Effect of hot forging temperature and diamond volume fraction on TiC interface evolution and thermal conductivity of hot-forged Ti-coated diamond/Cu composites

Abstract

Diamond/Cu composites are developed as a solution to the challenge of dissipating heat in electronic devices, due to the potential to have a high thermal conductivity (TC) and a coefficient of thermal expansion (CTE) close to that of the electronic devices. In this study, Ti-coated diamond/Cu composites were fabricated by hot forging. Fabrication parameters were manipulated by altering the volume fraction of diamond and adjusting the hot forging temperature to determine the optimal combination of parameters to produce Ti-coated diamond/Cu composites with high TC. The microstructure of the hot-forged composites and the interface characteristics were characterized by SEM, and the interfacial bond strength between the copper and the diamond was assessed based on tensile test results. Compared to other fabrication temperatures of 700 °C and 850 °C, 800 °C is the optimal hot forging temperature to facilitate the dynamic formation of TiC interface layer and ensure a high interface coverage rate on the diamond particles.
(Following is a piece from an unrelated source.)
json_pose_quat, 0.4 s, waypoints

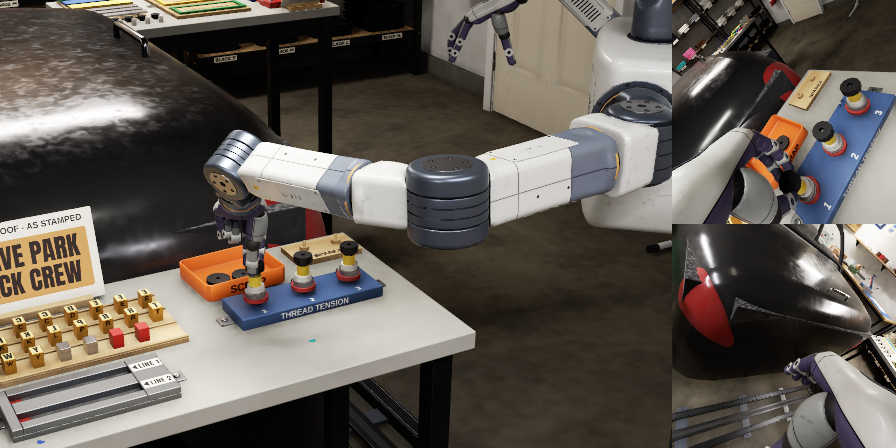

Additionally, the volume fraction of diamond affects the interface microstructure and TC of the hot-forged composites by affecting the heating behaviour of the composites during induction heating. As a result, 800 °C hot-forged composites with a composition of 45vol%Ti-coated diamond achieved the highest TC (455 W/mK) among the fabricated composites and exhibited good ductility at a high tensile strength of 124 MPa. The findings indicate that the high TC of the Ti-coated diamond/Cu composites are ensured by the synergy of uniform distribution of diamond in the matrix, a rough interface, and strong interfacial bonding between the copper and the diamond. This paper provides insights into the TiC interface formation mechanisms occurring during the induction heating and hot forging fabrication process.